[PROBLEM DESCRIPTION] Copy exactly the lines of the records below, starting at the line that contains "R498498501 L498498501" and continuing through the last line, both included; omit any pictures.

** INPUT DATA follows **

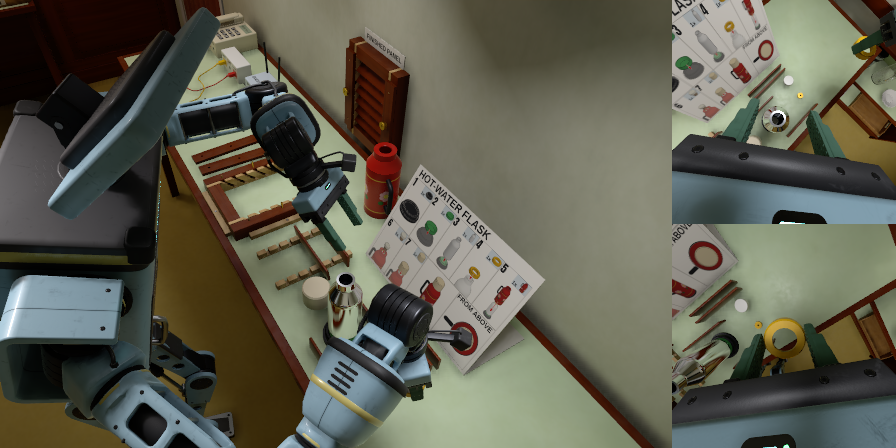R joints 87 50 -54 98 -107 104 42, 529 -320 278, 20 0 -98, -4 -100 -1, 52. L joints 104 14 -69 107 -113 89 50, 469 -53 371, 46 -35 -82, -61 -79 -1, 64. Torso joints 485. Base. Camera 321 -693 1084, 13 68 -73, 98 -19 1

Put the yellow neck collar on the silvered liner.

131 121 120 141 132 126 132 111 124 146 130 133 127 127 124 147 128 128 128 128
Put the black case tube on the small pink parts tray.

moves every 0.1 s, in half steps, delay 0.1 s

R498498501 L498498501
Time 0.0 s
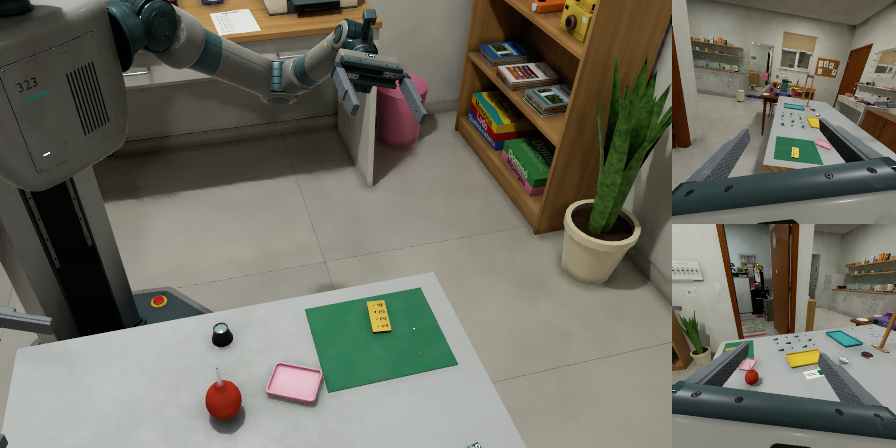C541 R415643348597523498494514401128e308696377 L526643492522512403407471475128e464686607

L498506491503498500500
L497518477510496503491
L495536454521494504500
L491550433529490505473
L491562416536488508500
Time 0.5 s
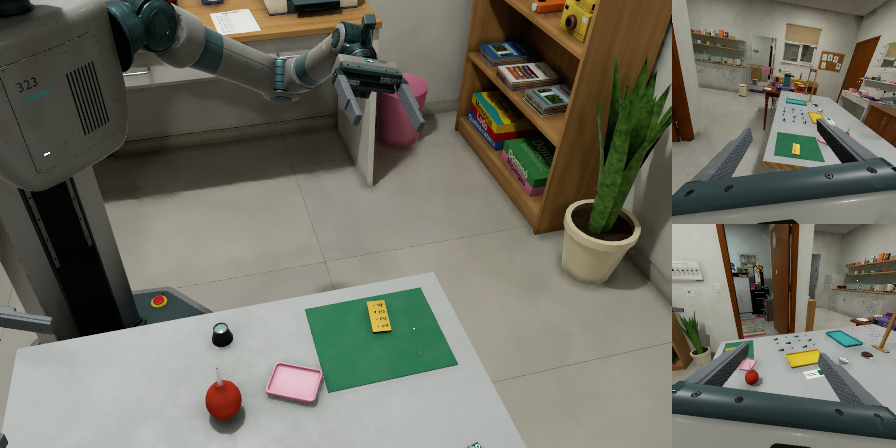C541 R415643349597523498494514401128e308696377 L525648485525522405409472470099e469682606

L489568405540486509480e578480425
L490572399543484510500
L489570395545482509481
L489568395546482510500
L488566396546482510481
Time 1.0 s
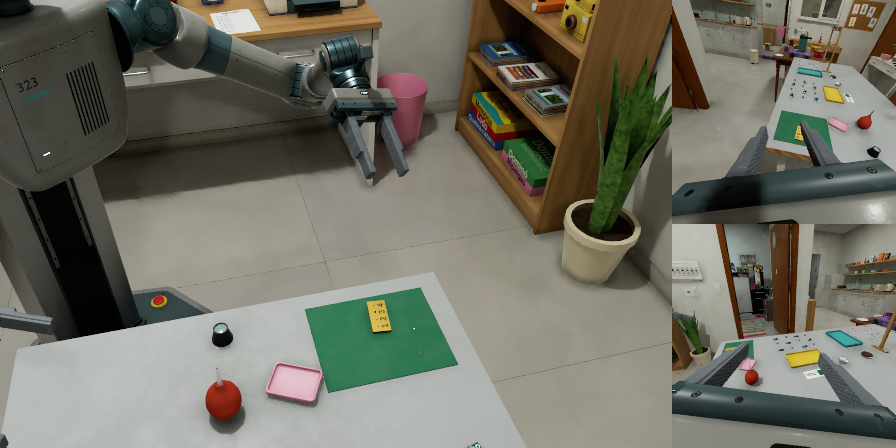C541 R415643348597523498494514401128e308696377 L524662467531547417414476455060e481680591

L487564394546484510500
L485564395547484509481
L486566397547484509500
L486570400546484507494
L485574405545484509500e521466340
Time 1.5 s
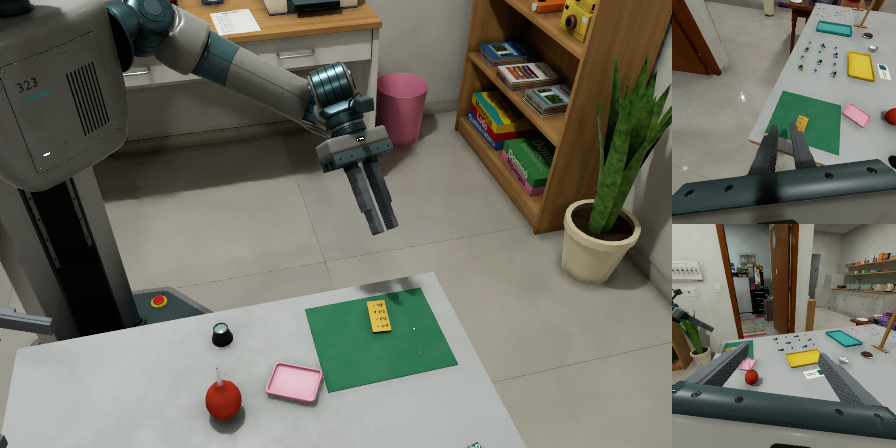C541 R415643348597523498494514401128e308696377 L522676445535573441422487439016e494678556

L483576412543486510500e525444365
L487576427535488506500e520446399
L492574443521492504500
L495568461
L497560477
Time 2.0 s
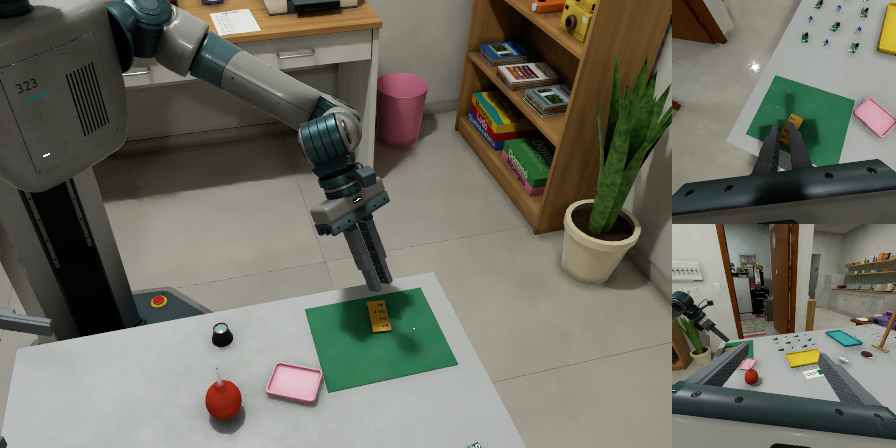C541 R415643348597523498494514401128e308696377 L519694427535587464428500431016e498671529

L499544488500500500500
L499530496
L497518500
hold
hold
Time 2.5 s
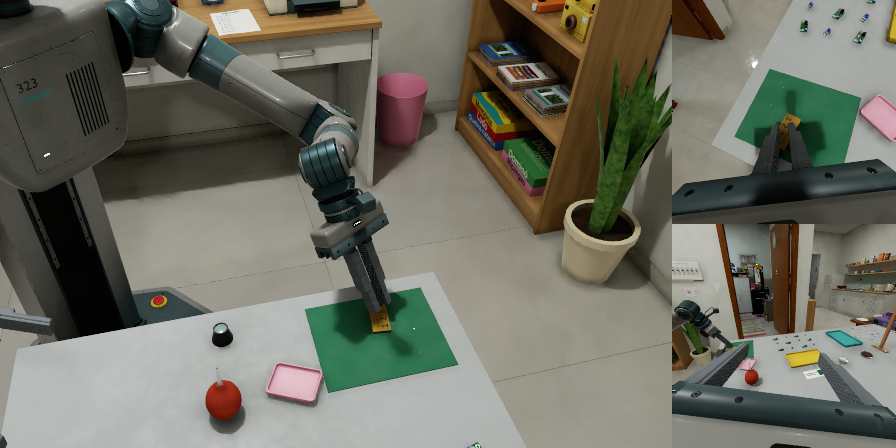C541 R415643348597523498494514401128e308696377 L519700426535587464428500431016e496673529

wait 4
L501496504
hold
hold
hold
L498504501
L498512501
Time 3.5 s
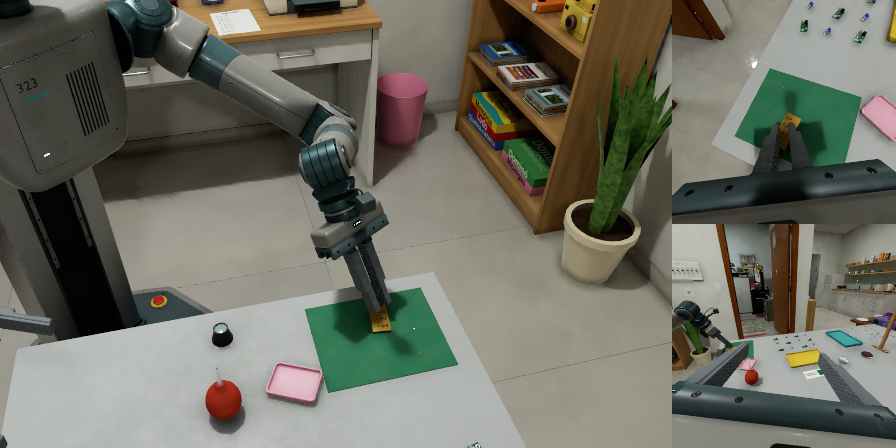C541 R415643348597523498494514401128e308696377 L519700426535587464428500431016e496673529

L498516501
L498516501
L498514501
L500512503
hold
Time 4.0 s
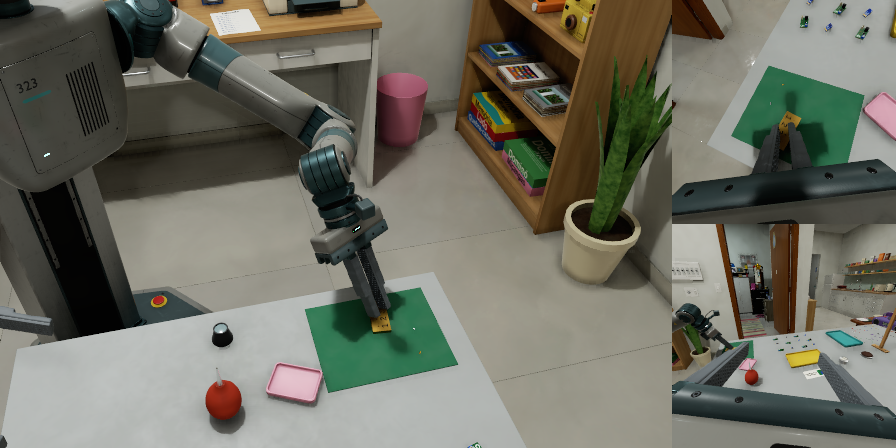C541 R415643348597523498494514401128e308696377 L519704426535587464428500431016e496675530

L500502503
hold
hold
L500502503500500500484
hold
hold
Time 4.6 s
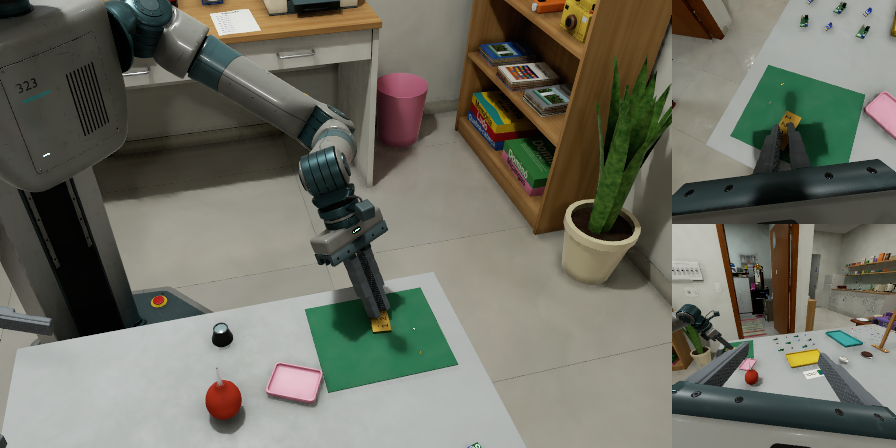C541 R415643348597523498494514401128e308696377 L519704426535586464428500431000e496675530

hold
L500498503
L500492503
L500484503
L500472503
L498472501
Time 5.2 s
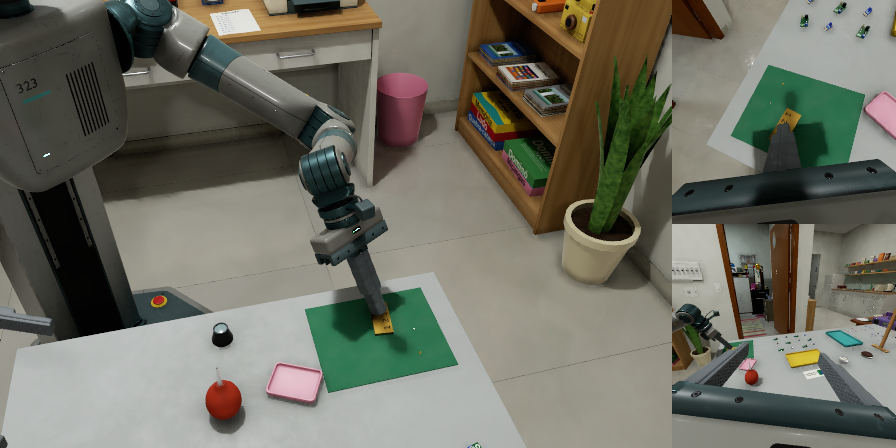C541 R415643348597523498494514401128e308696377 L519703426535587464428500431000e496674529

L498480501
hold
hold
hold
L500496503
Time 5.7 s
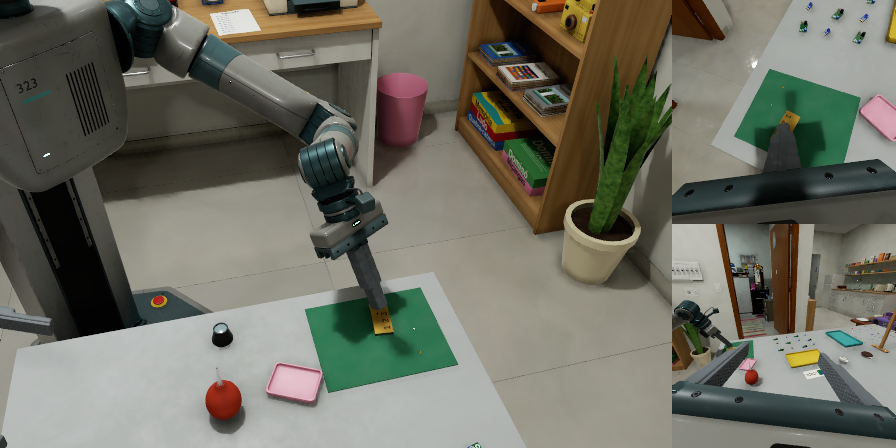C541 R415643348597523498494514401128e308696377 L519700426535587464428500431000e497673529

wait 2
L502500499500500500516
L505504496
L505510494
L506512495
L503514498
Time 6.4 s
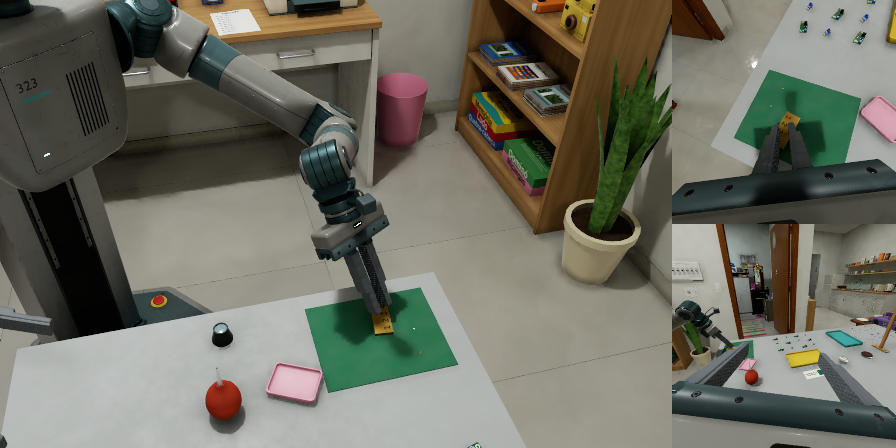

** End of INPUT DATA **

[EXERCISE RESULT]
R498498501 L498498501
Time 0.0 s
C541 R415643348597523498494514401128e308696377 L526643492522512403407471475128e464686607

L498506491503498500500
L497518477510496503491
L495536454521494504500
L491550433529490505473
L491562416536488508500
Time 0.5 s
C541 R415643349597523498494514401128e308696377 L525648485525522405409472470099e469682606

L489568405540486509480e578480425
L490572399543484510500
L489570395545482509481
L489568395546482510500
L488566396546482510481
Time 1.0 s
C541 R415643348597523498494514401128e308696377 L524662467531547417414476455060e481680591

L487564394546484510500
L485564395547484509481
L486566397547484509500
L486570400546484507494
L485574405545484509500e521466340
Time 1.5 s
C541 R415643348597523498494514401128e308696377 L522676445535573441422487439016e494678556

L483576412543486510500e525444365
L487576427535488506500e520446399
L492574443521492504500
L495568461
L497560477
Time 2.0 s
C541 R415643348597523498494514401128e308696377 L519694427535587464428500431016e498671529

L499544488500500500500
L499530496
L497518500
hold
hold
Time 2.5 s
C541 R415643348597523498494514401128e308696377 L519700426535587464428500431016e496673529

wait 4
L501496504
hold
hold
hold
L498504501
L498512501
Time 3.5 s
C541 R415643348597523498494514401128e308696377 L519700426535587464428500431016e496673529

L498516501
L498516501
L498514501
L500512503
hold
Time 4.0 s
C541 R415643348597523498494514401128e308696377 L519704426535587464428500431016e496675530

L500502503
hold
hold
L500502503500500500484
hold
hold
Time 4.6 s
C541 R415643348597523498494514401128e308696377 L519704426535586464428500431000e496675530

hold
L500498503
L500492503
L500484503
L500472503
L498472501
Time 5.2 s
C541 R415643348597523498494514401128e308696377 L519703426535587464428500431000e496674529

L498480501
hold
hold
hold
L500496503
Time 5.7 s
C541 R415643348597523498494514401128e308696377 L519700426535587464428500431000e497673529

wait 2
L502500499500500500516
L505504496
L505510494
L506512495
L503514498
Time 6.4 s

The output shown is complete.